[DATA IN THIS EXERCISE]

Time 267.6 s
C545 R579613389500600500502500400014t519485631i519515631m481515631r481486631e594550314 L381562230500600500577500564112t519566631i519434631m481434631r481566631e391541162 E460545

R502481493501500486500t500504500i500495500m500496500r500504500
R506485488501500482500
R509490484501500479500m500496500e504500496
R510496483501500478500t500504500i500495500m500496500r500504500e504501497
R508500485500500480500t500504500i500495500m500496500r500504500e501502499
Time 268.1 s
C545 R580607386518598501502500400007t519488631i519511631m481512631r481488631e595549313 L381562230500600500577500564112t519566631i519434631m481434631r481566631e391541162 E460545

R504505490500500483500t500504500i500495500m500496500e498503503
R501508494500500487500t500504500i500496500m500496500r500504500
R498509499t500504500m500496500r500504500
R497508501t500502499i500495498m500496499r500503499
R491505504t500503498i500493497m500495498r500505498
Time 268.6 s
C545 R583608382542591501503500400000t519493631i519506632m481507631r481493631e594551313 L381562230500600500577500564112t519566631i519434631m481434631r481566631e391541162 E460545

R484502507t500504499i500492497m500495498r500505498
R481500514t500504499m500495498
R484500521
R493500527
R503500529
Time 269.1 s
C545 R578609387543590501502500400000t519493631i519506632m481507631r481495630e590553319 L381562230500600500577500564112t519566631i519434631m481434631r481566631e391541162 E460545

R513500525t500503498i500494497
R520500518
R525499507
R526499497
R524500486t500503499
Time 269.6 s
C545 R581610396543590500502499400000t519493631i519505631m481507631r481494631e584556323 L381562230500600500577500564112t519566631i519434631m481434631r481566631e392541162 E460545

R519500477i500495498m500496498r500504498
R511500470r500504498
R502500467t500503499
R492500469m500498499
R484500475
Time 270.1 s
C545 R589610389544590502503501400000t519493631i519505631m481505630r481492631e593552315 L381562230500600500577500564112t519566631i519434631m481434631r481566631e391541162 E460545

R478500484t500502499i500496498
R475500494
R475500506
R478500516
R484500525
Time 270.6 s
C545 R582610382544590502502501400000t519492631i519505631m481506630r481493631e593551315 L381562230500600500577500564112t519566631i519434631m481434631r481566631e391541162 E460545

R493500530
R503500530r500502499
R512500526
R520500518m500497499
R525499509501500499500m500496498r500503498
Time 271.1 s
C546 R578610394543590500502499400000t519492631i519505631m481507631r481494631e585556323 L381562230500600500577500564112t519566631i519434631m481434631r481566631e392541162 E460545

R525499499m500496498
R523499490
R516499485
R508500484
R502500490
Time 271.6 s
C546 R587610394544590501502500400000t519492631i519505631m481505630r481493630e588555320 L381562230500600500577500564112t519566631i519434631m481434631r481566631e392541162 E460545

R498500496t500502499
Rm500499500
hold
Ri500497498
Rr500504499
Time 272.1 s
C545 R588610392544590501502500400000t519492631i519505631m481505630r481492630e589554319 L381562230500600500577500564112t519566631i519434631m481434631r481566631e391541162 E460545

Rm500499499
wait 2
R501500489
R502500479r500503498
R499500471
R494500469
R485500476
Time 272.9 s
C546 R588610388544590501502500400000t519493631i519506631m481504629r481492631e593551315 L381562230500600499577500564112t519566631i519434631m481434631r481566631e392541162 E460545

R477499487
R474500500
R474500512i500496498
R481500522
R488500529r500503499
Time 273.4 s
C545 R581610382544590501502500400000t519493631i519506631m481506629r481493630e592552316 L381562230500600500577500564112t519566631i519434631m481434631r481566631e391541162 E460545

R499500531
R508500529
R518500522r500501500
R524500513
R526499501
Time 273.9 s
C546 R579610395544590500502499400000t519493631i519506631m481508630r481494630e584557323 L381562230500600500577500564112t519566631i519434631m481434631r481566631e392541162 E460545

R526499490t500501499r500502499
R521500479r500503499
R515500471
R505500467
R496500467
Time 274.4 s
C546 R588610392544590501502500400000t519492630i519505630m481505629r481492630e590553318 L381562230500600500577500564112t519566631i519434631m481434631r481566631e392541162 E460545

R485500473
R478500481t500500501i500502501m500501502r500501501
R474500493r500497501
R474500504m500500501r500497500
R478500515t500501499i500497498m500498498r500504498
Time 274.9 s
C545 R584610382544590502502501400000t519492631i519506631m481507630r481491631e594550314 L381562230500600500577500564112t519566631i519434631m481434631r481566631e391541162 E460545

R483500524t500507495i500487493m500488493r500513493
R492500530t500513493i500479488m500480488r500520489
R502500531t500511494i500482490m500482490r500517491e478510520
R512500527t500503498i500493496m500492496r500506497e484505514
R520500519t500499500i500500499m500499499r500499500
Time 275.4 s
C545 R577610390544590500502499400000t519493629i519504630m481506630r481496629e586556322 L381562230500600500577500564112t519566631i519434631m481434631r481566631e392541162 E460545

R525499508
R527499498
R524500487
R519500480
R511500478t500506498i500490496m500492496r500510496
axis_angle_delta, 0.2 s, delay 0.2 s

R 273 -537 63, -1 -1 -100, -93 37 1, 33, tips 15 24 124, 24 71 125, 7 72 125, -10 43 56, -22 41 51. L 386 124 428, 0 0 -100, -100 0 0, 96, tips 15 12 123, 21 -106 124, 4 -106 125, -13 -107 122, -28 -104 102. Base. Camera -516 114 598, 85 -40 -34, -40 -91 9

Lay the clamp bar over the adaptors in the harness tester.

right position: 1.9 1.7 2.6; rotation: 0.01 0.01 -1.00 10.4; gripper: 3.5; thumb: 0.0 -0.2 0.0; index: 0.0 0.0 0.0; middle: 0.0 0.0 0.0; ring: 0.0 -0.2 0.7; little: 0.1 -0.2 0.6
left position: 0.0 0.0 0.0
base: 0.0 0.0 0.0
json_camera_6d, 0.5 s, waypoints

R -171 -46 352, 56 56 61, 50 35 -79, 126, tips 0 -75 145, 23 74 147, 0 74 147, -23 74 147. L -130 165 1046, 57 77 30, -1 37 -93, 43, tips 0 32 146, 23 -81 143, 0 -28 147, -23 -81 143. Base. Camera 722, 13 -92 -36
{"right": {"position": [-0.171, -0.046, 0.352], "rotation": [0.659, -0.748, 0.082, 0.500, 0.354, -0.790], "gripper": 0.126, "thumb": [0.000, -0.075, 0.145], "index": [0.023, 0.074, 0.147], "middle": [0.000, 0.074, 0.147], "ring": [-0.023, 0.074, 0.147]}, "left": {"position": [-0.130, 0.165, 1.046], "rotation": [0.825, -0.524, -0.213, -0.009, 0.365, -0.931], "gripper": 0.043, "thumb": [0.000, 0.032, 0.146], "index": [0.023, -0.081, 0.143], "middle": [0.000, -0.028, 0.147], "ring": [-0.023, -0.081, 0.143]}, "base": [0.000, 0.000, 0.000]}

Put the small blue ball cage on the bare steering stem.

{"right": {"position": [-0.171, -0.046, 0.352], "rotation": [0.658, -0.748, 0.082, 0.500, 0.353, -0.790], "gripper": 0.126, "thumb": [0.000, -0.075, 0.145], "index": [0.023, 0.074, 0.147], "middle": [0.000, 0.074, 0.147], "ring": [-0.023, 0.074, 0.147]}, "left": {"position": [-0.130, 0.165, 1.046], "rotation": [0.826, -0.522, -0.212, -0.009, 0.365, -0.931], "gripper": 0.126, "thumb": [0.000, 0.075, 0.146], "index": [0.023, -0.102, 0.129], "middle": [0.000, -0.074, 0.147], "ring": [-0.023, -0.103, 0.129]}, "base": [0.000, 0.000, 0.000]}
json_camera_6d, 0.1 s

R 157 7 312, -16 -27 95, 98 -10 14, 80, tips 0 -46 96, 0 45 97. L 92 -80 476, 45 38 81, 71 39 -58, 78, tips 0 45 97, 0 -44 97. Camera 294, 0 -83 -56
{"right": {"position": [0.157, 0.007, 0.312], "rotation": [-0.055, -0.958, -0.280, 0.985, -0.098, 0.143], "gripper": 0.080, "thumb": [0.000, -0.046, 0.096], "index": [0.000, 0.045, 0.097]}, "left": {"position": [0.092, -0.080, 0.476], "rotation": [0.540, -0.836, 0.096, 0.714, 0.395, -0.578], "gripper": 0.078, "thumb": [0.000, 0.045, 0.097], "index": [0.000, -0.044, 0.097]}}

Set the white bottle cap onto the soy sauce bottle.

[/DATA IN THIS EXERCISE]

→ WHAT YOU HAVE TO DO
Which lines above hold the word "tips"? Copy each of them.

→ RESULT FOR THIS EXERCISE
R 273 -537 63, -1 -1 -100, -93 37 1, 33, tips 15 24 124, 24 71 125, 7 72 125, -10 43 56, -22 41 51. L 386 124 428, 0 0 -100, -100 0 0, 96, tips 15 12 123, 21 -106 124, 4 -106 125, -13 -107 122, -28 -104 102. Base. Camera -516 114 598, 85 -40 -34, -40 -91 9
R -171 -46 352, 56 56 61, 50 35 -79, 126, tips 0 -75 145, 23 74 147, 0 74 147, -23 74 147. L -130 165 1046, 57 77 30, -1 37 -93, 43, tips 0 32 146, 23 -81 143, 0 -28 147, -23 -81 143. Base. Camera 722, 13 -92 -36
R 157 7 312, -16 -27 95, 98 -10 14, 80, tips 0 -46 96, 0 45 97. L 92 -80 476, 45 38 81, 71 39 -58, 78, tips 0 45 97, 0 -44 97. Camera 294, 0 -83 -56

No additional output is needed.